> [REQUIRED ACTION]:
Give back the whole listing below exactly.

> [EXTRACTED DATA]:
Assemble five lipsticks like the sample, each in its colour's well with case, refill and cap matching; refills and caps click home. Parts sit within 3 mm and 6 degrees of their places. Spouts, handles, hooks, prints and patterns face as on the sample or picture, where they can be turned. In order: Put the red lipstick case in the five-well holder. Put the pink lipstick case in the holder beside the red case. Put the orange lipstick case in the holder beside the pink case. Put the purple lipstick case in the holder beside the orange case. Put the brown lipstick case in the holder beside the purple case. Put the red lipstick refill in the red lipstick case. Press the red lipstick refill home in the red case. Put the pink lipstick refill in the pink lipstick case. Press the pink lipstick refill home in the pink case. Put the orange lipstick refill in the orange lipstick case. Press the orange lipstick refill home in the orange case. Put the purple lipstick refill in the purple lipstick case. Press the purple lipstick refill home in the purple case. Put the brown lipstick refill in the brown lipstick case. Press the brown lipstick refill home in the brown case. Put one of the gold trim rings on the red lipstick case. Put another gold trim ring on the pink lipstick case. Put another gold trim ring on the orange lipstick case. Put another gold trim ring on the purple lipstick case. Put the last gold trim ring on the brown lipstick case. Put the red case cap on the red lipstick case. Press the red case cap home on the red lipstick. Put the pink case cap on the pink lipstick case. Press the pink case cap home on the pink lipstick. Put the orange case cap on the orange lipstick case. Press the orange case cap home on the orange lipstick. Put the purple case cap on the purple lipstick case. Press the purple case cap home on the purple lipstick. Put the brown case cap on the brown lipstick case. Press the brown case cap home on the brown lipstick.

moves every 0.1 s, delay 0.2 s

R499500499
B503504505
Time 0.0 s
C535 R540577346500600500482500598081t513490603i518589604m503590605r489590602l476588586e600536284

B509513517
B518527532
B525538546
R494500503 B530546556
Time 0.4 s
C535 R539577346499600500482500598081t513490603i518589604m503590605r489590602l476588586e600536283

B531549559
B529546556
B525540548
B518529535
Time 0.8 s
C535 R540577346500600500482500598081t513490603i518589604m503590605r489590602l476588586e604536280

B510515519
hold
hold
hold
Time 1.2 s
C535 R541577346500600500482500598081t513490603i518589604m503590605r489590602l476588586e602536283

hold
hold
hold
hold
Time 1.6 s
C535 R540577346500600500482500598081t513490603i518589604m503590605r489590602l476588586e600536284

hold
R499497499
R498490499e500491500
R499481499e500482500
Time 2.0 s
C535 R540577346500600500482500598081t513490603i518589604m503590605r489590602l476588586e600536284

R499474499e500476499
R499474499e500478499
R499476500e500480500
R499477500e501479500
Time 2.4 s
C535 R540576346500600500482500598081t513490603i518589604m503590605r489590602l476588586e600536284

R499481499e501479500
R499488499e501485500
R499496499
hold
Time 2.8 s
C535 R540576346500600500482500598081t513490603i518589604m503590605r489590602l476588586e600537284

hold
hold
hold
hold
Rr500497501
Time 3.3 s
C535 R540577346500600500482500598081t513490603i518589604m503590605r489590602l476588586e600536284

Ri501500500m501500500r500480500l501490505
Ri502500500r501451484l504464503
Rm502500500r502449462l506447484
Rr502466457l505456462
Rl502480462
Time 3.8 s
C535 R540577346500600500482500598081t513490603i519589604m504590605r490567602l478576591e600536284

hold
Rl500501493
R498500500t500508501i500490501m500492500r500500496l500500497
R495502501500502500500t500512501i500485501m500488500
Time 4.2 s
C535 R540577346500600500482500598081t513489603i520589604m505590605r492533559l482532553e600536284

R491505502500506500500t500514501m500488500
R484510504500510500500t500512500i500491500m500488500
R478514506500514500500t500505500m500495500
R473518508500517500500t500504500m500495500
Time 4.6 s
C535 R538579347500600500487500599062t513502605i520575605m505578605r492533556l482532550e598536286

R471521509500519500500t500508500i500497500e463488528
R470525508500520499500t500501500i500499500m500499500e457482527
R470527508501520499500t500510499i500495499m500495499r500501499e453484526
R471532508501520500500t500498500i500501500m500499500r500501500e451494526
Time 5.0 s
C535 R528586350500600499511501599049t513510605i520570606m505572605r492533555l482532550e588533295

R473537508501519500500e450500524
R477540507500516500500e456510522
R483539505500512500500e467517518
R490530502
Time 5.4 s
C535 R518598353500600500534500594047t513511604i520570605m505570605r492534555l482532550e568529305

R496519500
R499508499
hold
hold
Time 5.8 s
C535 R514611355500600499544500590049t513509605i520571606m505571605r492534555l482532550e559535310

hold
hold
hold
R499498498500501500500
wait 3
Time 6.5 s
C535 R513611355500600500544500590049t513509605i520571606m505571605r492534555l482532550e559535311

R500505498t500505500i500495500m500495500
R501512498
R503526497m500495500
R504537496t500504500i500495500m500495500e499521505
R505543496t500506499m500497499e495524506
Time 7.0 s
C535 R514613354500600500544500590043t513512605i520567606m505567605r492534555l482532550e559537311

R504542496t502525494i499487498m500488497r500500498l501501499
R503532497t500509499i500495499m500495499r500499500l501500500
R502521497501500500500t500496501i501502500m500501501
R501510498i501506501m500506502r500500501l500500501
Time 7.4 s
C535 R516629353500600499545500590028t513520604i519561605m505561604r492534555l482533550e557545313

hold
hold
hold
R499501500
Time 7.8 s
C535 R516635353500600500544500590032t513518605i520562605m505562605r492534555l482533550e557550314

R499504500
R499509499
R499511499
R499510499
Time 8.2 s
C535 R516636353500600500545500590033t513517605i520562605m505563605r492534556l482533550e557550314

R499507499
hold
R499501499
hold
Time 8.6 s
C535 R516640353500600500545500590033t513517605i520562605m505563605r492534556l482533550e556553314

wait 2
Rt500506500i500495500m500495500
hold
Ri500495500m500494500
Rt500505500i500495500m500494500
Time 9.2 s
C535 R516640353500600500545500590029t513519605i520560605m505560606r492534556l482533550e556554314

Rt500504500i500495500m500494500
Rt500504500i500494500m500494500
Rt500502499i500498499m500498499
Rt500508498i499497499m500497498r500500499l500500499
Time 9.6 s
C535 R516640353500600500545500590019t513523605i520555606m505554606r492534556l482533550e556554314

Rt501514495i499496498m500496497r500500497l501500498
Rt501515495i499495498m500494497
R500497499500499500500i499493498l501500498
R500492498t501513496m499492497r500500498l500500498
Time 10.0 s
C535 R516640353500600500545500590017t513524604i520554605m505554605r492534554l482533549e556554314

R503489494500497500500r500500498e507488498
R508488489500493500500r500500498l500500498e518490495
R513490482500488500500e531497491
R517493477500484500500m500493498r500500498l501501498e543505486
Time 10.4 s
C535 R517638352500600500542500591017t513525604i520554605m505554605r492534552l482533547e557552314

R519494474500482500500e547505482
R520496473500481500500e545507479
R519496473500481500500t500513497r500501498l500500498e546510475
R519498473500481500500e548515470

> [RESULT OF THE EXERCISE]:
Assemble five lipsticks like the sample, each in its colour's well with case, refill and cap matching; refills and caps click home. Parts sit within 3 mm and 6 degrees of their places. Spouts, handles, hooks, prints and patterns face as on the sample or picture, where they can be turned. In order: Put the red lipstick case in the five-well holder. Put the pink lipstick case in the holder beside the red case. Put the orange lipstick case in the holder beside the pink case. Put the purple lipstick case in the holder beside the orange case. Put the brown lipstick case in the holder beside the purple case. Put the red lipstick refill in the red lipstick case. Press the red lipstick refill home in the red case. Put the pink lipstick refill in the pink lipstick case. Press the pink lipstick refill home in the pink case. Put the orange lipstick refill in the orange lipstick case. Press the orange lipstick refill home in the orange case. Put the purple lipstick refill in the purple lipstick case. Press the purple lipstick refill home in the purple case. Put the brown lipstick refill in the brown lipstick case. Press the brown lipstick refill home in the brown case. Put one of the gold trim rings on the red lipstick case. Put another gold trim ring on the pink lipstick case. Put another gold trim ring on the orange lipstick case. Put another gold trim ring on the purple lipstick case. Put the last gold trim ring on the brown lipstick case. Put the red case cap on the red lipstick case. Press the red case cap home on the red lipstick. Put the pink case cap on the pink lipstick case. Press the pink case cap home on the pink lipstick. Put the orange case cap on the orange lipstick case. Press the orange case cap home on the orange lipstick. Put the purple case cap on the purple lipstick case. Press the purple case cap home on the purple lipstick. Put the brown case cap on the brown lipstick case. Press the brown case cap home on the brown lipstick.

moves every 0.1 s, delay 0.2 s

R499500499
B503504505
Time 0.0 s
C535 R540577346500600500482500598081t513490603i518589604m503590605r489590602l476588586e600536284

B509513517
B518527532
B525538546
R494500503 B530546556
Time 0.4 s
C535 R539577346499600500482500598081t513490603i518589604m503590605r489590602l476588586e600536283

B531549559
B529546556
B525540548
B518529535
Time 0.8 s
C535 R540577346500600500482500598081t513490603i518589604m503590605r489590602l476588586e604536280

B510515519
hold
hold
hold
Time 1.2 s
C535 R541577346500600500482500598081t513490603i518589604m503590605r489590602l476588586e602536283

hold
hold
hold
hold
Time 1.6 s
C535 R540577346500600500482500598081t513490603i518589604m503590605r489590602l476588586e600536284

hold
R499497499
R498490499e500491500
R499481499e500482500
Time 2.0 s
C535 R540577346500600500482500598081t513490603i518589604m503590605r489590602l476588586e600536284

R499474499e500476499
R499474499e500478499
R499476500e500480500
R499477500e501479500
Time 2.4 s
C535 R540576346500600500482500598081t513490603i518589604m503590605r489590602l476588586e600536284

R499481499e501479500
R499488499e501485500
R499496499
hold
Time 2.8 s
C535 R540576346500600500482500598081t513490603i518589604m503590605r489590602l476588586e600537284

hold
hold
hold
hold
Rr500497501
Time 3.3 s
C535 R540577346500600500482500598081t513490603i518589604m503590605r489590602l476588586e600536284

Ri501500500m501500500r500480500l501490505
Ri502500500r501451484l504464503
Rm502500500r502449462l506447484
Rr502466457l505456462
Rl502480462
Time 3.8 s
C535 R540577346500600500482500598081t513490603i519589604m504590605r490567602l478576591e600536284

hold
Rl500501493
R498500500t500508501i500490501m500492500r500500496l500500497
R495502501500502500500t500512501i500485501m500488500
Time 4.2 s
C535 R540577346500600500482500598081t513489603i520589604m505590605r492533559l482532553e600536284

R491505502500506500500t500514501m500488500
R484510504500510500500t500512500i500491500m500488500
R478514506500514500500t500505500m500495500
R473518508500517500500t500504500m500495500
Time 4.6 s
C535 R538579347500600500487500599062t513502605i520575605m505578605r492533556l482532550e598536286

R471521509500519500500t500508500i500497500e463488528
R470525508500520499500t500501500i500499500m500499500e457482527
R470527508501520499500t500510499i500495499m500495499r500501499e453484526
R471532508501520500500t500498500i500501500m500499500r500501500e451494526
Time 5.0 s
C535 R528586350500600499511501599049t513510605i520570606m505572605r492533555l482532550e588533295

R473537508501519500500e450500524
R477540507500516500500e456510522
R483539505500512500500e467517518
R490530502
Time 5.4 s
C535 R518598353500600500534500594047t513511604i520570605m505570605r492534555l482532550e568529305

R496519500
R499508499
hold
hold
Time 5.8 s
C535 R514611355500600499544500590049t513509605i520571606m505571605r492534555l482532550e559535310

hold
hold
hold
R499498498500501500500
wait 3
Time 6.5 s
C535 R513611355500600500544500590049t513509605i520571606m505571605r492534555l482532550e559535311

R500505498t500505500i500495500m500495500
R501512498
R503526497m500495500
R504537496t500504500i500495500m500495500e499521505
R505543496t500506499m500497499e495524506
Time 7.0 s
C535 R514613354500600500544500590043t513512605i520567606m505567605r492534555l482532550e559537311

R504542496t502525494i499487498m500488497r500500498l501501499
R503532497t500509499i500495499m500495499r500499500l501500500
R502521497501500500500t500496501i501502500m500501501
R501510498i501506501m500506502r500500501l500500501
Time 7.4 s
C535 R516629353500600499545500590028t513520604i519561605m505561604r492534555l482533550e557545313

hold
hold
hold
R499501500
Time 7.8 s
C535 R516635353500600500544500590032t513518605i520562605m505562605r492534555l482533550e557550314

R499504500
R499509499
R499511499
R499510499
Time 8.2 s
C535 R516636353500600500545500590033t513517605i520562605m505563605r492534556l482533550e557550314

R499507499
hold
R499501499
hold
Time 8.6 s
C535 R516640353500600500545500590033t513517605i520562605m505563605r492534556l482533550e556553314

wait 2
Rt500506500i500495500m500495500
hold
Ri500495500m500494500
Rt500505500i500495500m500494500
Time 9.2 s
C535 R516640353500600500545500590029t513519605i520560605m505560606r492534556l482533550e556554314

Rt500504500i500495500m500494500
Rt500504500i500494500m500494500
Rt500502499i500498499m500498499
Rt500508498i499497499m500497498r500500499l500500499
Time 9.6 s
C535 R516640353500600500545500590019t513523605i520555606m505554606r492534556l482533550e556554314

Rt501514495i499496498m500496497r500500497l501500498
Rt501515495i499495498m500494497
R500497499500499500500i499493498l501500498
R500492498t501513496m499492497r500500498l500500498
Time 10.0 s
C535 R516640353500600500545500590017t513524604i520554605m505554605r492534554l482533549e556554314

R503489494500497500500r500500498e507488498
R508488489500493500500r500500498l500500498e518490495
R513490482500488500500e531497491
R517493477500484500500m500493498r500500498l501501498e543505486
Time 10.4 s
C535 R517638352500600500542500591017t513525604i520554605m505554605r492534552l482533547e557552314

R519494474500482500500e547505482
R520496473500481500500e545507479
R519496473500481500500t500513497r500501498l500500498e546510475
R519498473500481500500e548515470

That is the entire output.